US lawmakers want tech giants to hire more 'blacks'
US lawmakers want tech giants to hire more 'blacks'
Two US lawmakers will visit the Silicon Valley next week to ask technology companies like Airbnb, Facebook, Twitter, Lyft and Uber to hire more people from the black community.
The push to hire more African-Americans comes as Facebook and Twitter are under fire for racist content on their platforms and Google is accused of promoting anti-diversity.
Two Democrats -- Barbara Lee and G.K. Butterfield -- would start meetings with these five companies and others from Monday to push them to increase their efforts to hire and retain more engineers and executives from the community, ReCode reported on Friday.
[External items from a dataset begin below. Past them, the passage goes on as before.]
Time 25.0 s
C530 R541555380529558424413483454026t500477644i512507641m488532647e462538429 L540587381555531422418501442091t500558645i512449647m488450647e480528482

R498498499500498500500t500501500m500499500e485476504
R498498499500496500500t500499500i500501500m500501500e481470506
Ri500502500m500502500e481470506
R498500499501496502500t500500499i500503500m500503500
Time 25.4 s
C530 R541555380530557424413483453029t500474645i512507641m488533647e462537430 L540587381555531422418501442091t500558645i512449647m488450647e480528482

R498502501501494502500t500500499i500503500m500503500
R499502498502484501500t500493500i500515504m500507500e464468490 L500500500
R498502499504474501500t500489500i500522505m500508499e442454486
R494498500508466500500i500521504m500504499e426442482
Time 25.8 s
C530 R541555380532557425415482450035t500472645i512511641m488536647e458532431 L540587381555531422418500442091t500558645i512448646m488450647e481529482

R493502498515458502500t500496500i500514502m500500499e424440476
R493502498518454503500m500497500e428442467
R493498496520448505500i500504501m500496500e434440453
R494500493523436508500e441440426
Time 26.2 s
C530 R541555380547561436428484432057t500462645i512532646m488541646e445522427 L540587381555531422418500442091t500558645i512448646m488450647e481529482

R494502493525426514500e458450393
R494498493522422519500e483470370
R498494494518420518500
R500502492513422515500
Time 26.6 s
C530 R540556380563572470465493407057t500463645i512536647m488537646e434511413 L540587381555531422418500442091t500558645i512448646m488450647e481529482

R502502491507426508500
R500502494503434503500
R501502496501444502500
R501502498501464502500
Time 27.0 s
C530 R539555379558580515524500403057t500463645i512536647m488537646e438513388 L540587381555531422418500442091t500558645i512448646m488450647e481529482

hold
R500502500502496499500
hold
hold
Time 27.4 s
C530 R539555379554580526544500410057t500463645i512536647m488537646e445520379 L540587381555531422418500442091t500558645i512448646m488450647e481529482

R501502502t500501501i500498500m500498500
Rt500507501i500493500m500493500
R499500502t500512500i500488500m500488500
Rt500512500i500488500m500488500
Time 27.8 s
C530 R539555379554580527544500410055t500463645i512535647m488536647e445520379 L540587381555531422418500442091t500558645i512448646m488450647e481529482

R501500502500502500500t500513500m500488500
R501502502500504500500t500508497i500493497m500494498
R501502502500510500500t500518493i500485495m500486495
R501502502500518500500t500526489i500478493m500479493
This initiative -- called 'Congressional Black Caucus' -- is part of a campaign called 'Tech2020', which aims to increase the representation of African-American workers at all levels of the tech industry, the report said.
Lawmakers launched this initiative in 2015 and at that time, they even threatened to regulate the tech industry if it failed to improve its hiring practices.
Under the Donald Trump administration, however, it has become more difficult, Lee said.
In an interview, Lee said she would also prod Facebook and Twitter to address racist content that has been spread on their platforms, "particularly in light of reports that Russian agents -- in a bid to stir political unrest in the US - shared such messages on social media during the 2016 presidential election".
"They have got to understand, they've got to move quicker," Lee was quoted as saying.
"And they've got to figure out a way to stop allowing these ads that really undermine our elections and create havoc, really, in communities by trying to create division and hostility and hatred," she added.